Basically, you have a classification problem in ML when your target variable is categorical, e.g. a specific species (of some plant, animal, etc.). In a supervised classification problem, there are known labels in the training data, from which the classifier tries to approximate a mapping function from the input variables to the output variables.

Splitting into training and test set

The basic approach for ML problems is to split the data set into a training and a test set.

The training set is used to (surprise!) train the model. The test set is then used to (surprise!) test the accuracy of the trained model.

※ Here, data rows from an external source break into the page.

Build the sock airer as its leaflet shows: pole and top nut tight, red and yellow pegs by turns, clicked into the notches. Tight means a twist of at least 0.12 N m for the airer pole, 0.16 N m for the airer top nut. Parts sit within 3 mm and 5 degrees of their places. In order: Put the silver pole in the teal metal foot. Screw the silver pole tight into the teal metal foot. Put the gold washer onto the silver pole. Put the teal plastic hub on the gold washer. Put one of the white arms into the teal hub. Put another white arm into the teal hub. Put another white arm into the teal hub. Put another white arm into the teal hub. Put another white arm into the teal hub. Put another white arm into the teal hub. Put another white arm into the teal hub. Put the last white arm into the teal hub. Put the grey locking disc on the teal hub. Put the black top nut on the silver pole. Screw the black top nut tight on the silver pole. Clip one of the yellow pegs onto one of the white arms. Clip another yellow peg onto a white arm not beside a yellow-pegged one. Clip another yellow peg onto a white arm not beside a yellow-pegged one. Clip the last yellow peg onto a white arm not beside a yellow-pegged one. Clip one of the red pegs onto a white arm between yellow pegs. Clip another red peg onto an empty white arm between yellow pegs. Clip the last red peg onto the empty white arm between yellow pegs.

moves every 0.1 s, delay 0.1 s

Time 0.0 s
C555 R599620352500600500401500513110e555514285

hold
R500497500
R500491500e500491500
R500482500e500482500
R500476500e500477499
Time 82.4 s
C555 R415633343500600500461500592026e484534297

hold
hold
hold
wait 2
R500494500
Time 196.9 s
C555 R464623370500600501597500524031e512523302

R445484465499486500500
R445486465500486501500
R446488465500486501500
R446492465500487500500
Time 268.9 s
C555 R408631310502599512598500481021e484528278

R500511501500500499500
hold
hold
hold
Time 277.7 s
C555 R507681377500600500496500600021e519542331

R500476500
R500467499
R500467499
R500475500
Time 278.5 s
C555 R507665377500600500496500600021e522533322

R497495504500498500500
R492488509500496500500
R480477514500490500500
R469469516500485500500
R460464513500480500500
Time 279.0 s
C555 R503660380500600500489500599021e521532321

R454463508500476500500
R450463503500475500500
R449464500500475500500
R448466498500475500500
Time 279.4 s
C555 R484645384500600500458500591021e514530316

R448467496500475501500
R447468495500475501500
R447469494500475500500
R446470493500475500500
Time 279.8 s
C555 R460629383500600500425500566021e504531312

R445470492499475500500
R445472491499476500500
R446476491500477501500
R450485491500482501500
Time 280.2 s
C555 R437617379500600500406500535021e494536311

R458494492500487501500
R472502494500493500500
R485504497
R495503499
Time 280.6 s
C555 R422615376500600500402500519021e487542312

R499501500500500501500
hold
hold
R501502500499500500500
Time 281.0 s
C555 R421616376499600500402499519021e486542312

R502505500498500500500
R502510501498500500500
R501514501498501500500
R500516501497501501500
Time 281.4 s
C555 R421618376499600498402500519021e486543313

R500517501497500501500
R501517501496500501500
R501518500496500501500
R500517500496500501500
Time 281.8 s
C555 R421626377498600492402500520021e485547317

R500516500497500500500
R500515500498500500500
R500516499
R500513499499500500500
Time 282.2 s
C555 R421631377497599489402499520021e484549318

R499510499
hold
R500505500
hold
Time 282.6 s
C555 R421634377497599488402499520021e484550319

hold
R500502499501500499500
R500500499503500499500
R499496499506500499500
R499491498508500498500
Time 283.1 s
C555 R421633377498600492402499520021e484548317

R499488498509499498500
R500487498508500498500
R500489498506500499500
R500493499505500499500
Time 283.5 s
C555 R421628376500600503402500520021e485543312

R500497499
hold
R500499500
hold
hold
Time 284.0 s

Actually, we also need a third set - the validation set, which is used to evaluate the performance of each classifier, and to find and fine-tune the best model. However, as is often the case in space/planetary physics, the data set is not that large, so splitting the not that large data set in even smaller data sets should probably be avoided. In such a case, validation can be done using a cross-validation approach.

Cross-validation

The basic approach here is k-fold cross-validation. Thereby, the training set is split into k smaller subsets. The model is trained on one of the k folds as training set and validated on the remaining (k-1) folds. This is done for all of the k folds. The performance measure calculated by the k-fold cross-validation is the average of the results for all k folds.

The advantage of this approach is that validation does not need an extra data set. However, k-fold cross-validation might become computationally expensive.

Coding environment

As already mentioned, the code in this tutorial is written in Python 3. Hereby, Jupyter notebooks are used. You can either use your local installation (e.g. in a virtual environment) or you can use one of the external providers of this service (e.g. Google colab or Binder).